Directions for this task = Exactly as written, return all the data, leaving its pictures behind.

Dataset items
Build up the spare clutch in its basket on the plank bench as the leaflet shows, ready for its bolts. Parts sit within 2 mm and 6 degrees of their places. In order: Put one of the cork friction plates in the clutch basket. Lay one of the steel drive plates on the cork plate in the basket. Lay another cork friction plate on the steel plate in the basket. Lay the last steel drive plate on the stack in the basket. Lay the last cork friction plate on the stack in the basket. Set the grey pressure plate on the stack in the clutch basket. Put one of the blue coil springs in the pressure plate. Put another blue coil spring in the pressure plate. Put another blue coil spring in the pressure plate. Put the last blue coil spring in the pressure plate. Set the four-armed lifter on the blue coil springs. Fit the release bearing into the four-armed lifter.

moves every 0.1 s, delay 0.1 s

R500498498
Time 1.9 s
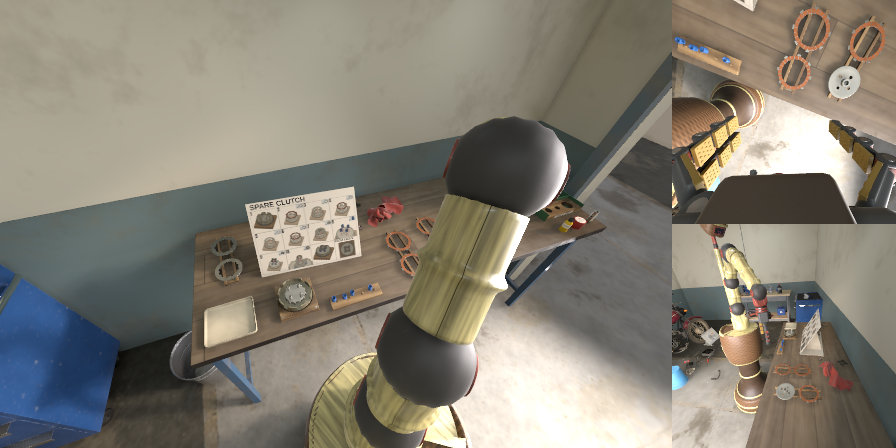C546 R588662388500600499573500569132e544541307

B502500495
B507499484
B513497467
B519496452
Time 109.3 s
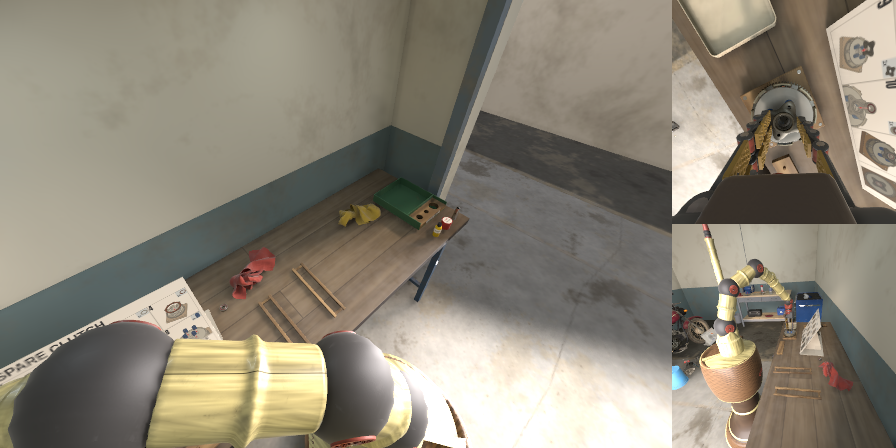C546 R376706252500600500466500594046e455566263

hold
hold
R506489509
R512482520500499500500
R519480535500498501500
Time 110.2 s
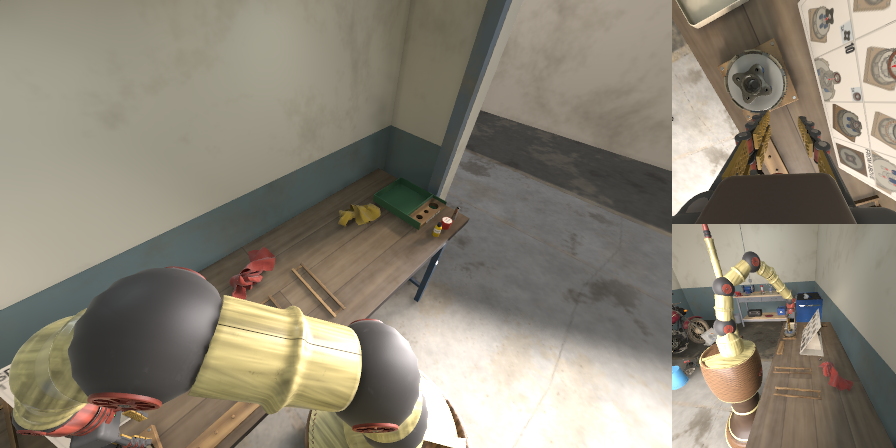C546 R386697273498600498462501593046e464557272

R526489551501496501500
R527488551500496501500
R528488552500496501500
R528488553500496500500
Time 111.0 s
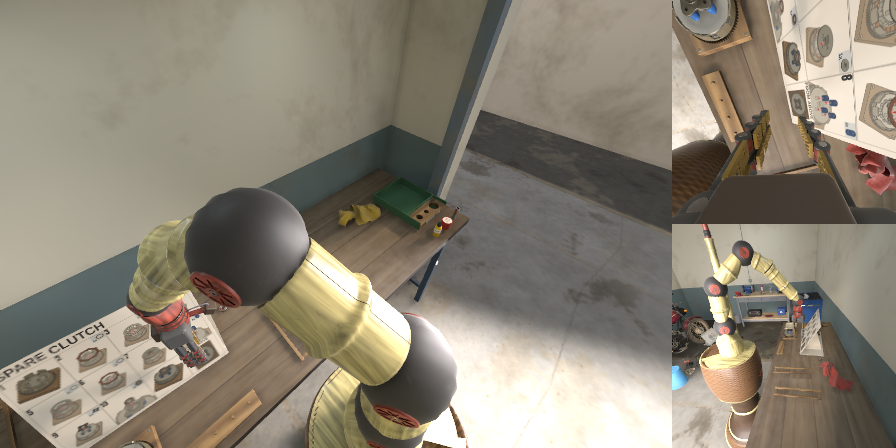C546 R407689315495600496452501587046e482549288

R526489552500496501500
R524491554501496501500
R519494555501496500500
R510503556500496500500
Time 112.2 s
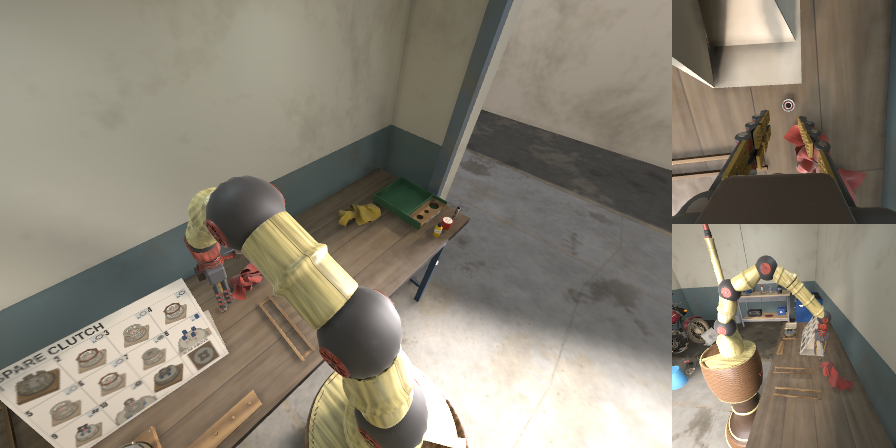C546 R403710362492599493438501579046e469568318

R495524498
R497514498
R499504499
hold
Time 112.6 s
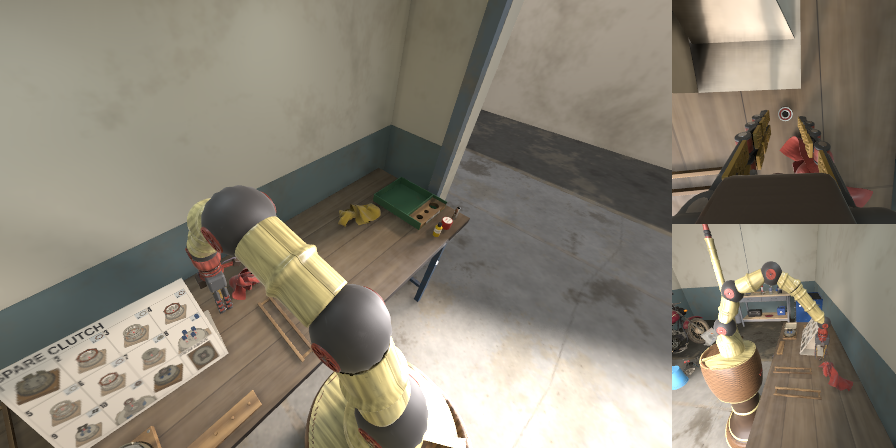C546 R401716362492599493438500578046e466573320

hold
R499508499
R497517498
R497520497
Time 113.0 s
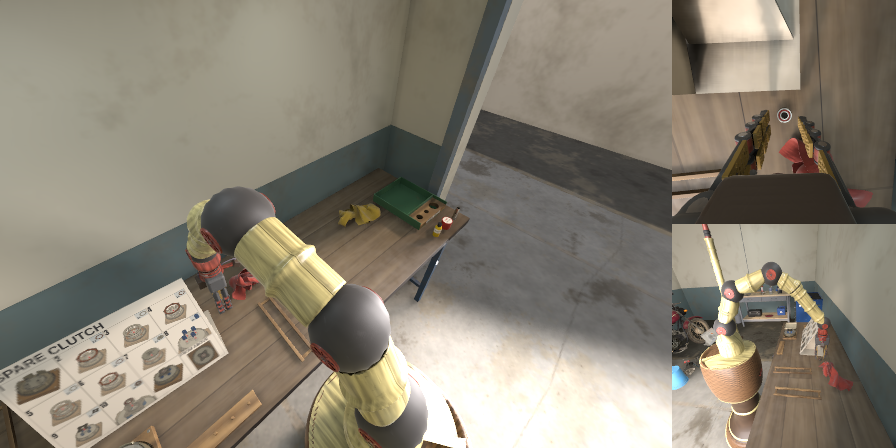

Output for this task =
Build up the spare clutch in its basket on the plank bench as the leaflet shows, ready for its bolts. Parts sit within 2 mm and 6 degrees of their places. In order: Put one of the cork friction plates in the clutch basket. Lay one of the steel drive plates on the cork plate in the basket. Lay another cork friction plate on the steel plate in the basket. Lay the last steel drive plate on the stack in the basket. Lay the last cork friction plate on the stack in the basket. Set the grey pressure plate on the stack in the clutch basket. Put one of the blue coil springs in the pressure plate. Put another blue coil spring in the pressure plate. Put another blue coil spring in the pressure plate. Put the last blue coil spring in the pressure plate. Set the four-armed lifter on the blue coil springs. Fit the release bearing into the four-armed lifter.

moves every 0.1 s, delay 0.1 s

R500498498
Time 1.9 s
C546 R588662388500600499573500569132e544541307

B502500495
B507499484
B513497467
B519496452
Time 109.3 s
C546 R376706252500600500466500594046e455566263

hold
hold
R506489509
R512482520500499500500
R519480535500498501500
Time 110.2 s
C546 R386697273498600498462501593046e464557272

R526489551501496501500
R527488551500496501500
R528488552500496501500
R528488553500496500500
Time 111.0 s
C546 R407689315495600496452501587046e482549288

R526489552500496501500
R524491554501496501500
R519494555501496500500
R510503556500496500500
Time 112.2 s
C546 R403710362492599493438501579046e469568318

R495524498
R497514498
R499504499
hold
Time 112.6 s
C546 R401716362492599493438500578046e466573320

hold
R499508499
R497517498
R497520497
Time 113.0 s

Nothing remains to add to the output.